Re: [PATCH RESEND 1/4] memory tiering: add abstract distance calculation algorithms management

From: Alistair Popple
Date: Fri Aug 25 2023 - 02:00:39 EST



"Huang, Ying" <ying.huang@xxxxxxxxx> writes:

> Alistair Popple <apopple@xxxxxxxxxx> writes:
>
>> "Huang, Ying" <ying.huang@xxxxxxxxx> writes:
>>
>>> Alistair Popple <apopple@xxxxxxxxxx> writes:
>>>
>>>> "Huang, Ying" <ying.huang@xxxxxxxxx> writes:
>>>>
>>>>> Alistair Popple <apopple@xxxxxxxxxx> writes:
>>>>>
>>>>>> "Huang, Ying" <ying.huang@xxxxxxxxx> writes:
>>>>>>
>>>>>>> Hi, Alistair,
>>>>>>>
>>>>>>> Sorry for late response. Just come back from vacation.
>>>>>>
>>>>>> Ditto for this response :-)
>>>>>>
>>>>>> I see Andrew has taken this into mm-unstable though, so my bad for not
>>>>>> getting around to following all this up sooner.
>>>>>>
>>>>>>> Alistair Popple <apopple@xxxxxxxxxx> writes:
>>>>>>>
>>>>>>>> "Huang, Ying" <ying.huang@xxxxxxxxx> writes:
>>>>>>>>
>>>>>>>>> Alistair Popple <apopple@xxxxxxxxxx> writes:
>>>>>>>>>
>>>>>>>>>> "Huang, Ying" <ying.huang@xxxxxxxxx> writes:
>>>>>>>>>>
>>>>>>>>>>> Alistair Popple <apopple@xxxxxxxxxx> writes:
>>>>>>>>>>>
>>>>>>>>>>>>>>> While other memory device drivers can use the general notifier chain
>>>>>>>>>>>>>>> interface at the same time.
>>>>>>>>>>>>
>>>>>>>>>>>> How would that work in practice though? The abstract distance as far as
>>>>>>>>>>>> I can tell doesn't have any meaning other than establishing preferences
>>>>>>>>>>>> for memory demotion order. Therefore all calculations are relative to
>>>>>>>>>>>> the rest of the calculations on the system. So if a driver does it's own
>>>>>>>>>>>> thing how does it choose a sensible distance? IHMO the value here is in
>>>>>>>>>>>> coordinating all that through a standard interface, whether that is HMAT
>>>>>>>>>>>> or something else.
>>>>>>>>>>>
>>>>>>>>>>> Only if different algorithms follow the same basic principle. For
>>>>>>>>>>> example, the abstract distance of default DRAM nodes are fixed
>>>>>>>>>>> (MEMTIER_ADISTANCE_DRAM).
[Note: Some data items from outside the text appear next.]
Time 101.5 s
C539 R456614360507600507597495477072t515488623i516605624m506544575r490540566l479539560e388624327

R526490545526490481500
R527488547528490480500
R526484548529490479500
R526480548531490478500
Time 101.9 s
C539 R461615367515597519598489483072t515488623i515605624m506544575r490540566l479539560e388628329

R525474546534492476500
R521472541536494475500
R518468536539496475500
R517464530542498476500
The abstract distance of the memory device is
>>>>>>>>>>> in linear direct proportion to the memory latency and inversely
>>>>>>>>>>> proportional to the memory bandwidth. Use the memory latency and
>>>>>>>>>>> bandwidth of default DRAM nodes as base.
>>>>>>>>>>>
>>>>>>>>>>> HMAT and CDAT report the raw memory latency and bandwidth. If there are
>>>>>>>>>>> some other methods to report the raw memory latency and bandwidth, we
>>>>>>>>>>> can use them too.
>>>>>>>>>>
>>>>>>>>>> Argh! So we could address my concerns by having drivers feed
>>>>>>>>>> latency/bandwidth numbers into a standard calculation algorithm right?
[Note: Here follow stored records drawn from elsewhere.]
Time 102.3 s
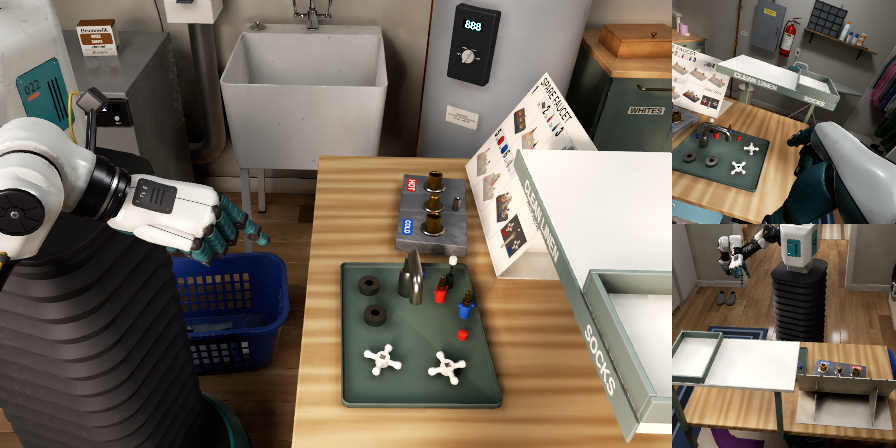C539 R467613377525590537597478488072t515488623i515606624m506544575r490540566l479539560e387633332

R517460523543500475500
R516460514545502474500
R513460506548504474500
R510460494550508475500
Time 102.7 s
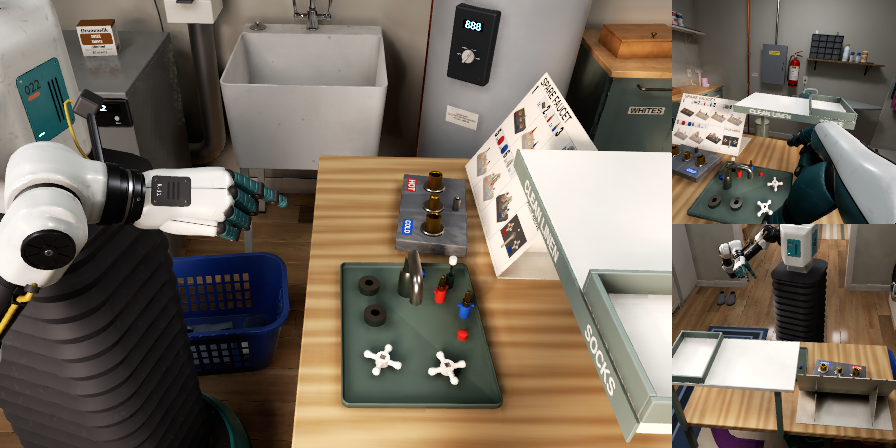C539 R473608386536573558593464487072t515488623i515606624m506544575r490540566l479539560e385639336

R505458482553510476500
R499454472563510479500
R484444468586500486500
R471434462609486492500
>>>>>>>>>> Ie. Rather than having drivers calculate abstract distance themselves we
>>>>>>>>>> have the notifier chains return the raw performance data from which the
>>>>>>>>>> abstract distance is derived.
>>>>>>>>>
>>>>>>>>> Now, memory device drivers only need a general interface to get the
>>>>>>>>> abstract distance from the NUMA node ID. In the future, if they need
>>>>>>>>> more interfaces, we can add them. For example, the interface you
>>>>>>>>> suggested above.
>>>>>>>>
>>>>>>>> Huh? Memory device drivers (ie. dax/kmem.c) don't care about abstract
>>>>>>>> distance, it's a meaningless number. The only reason they care about it
>>>>>>>> is so they can pass it to alloc_memory_type():
>>>>>>>>
>>>>>>>> struct memory_dev_type *alloc_memory_type(int adistance)
>>>>>>>>
>>>>>>>> Instead alloc_memory_type() should be taking bandwidth/latency numbers
>>>>>>>> and the calculation of abstract distance should be done there. That
>>>>>>>> resovles the issues about how drivers are supposed to devine adistance
>>>>>>>> and also means that when CDAT is added we don't have to duplicate the
>>>>>>>> calculation code.
>>>>>>>
>>>>>>> In the current design, the abstract distance is the key concept of
>>>>>>> memory types and memory tiers. And it is used as interface to allocate
>>>>>>> memory types. This provides more flexibility than some other interfaces
>>>>>>> (e.g. read/write bandwidth/latency). For example, in current
>>>>>>> dax/kmem.c, if HMAT isn't available in the system, the default abstract
>>>>>>> distance: MEMTIER_DEFAULT_DAX_ADISTANCE is used. This is still useful
>>>>>>> to support some systems now. On a system without HMAT/CDAT, it's
>>>>>>> possible to calculate abstract distance from ACPI SLIT, although this is
>>>>>>> quite limited. I'm not sure whether all systems will provide read/write
>>>>>>> bandwith/latency data for all memory devices.
>>>>>>>
>>>>>>> HMAT and CDAT or some other mechanisms may provide the read/write
>>>>>>> bandwidth/latency data to be used to calculate abstract distance. For
>>>>>>> them, we can provide a shared implementation in mm/memory-tiers.c to map
>>>>>>> from read/write bandwith/latency to the abstract distance. Can this
>>>>>>> solve your concerns about the consistency among algorithms? If so, we
>>>>>>> can do that when we add the second algorithm that needs that.
>>>>>>
>>>>>> I guess it would address my concerns if we did that now. I don't see why
>>>>>> we need to wait for a second implementation for that though - the whole
>>>>>> series seems to be built around adding a framework for supporting
>>>>>> multiple algorithms even though only one exists. So I think we should
>>>>>> support that fully, or simplfy the whole thing and just assume the only
>>>>>> thing that exists is HMAT and get rid of the general interface until a
>>>>>> second algorithm comes along.
>>>>>
>>>>> We will need a general interface even for one algorithm implementation.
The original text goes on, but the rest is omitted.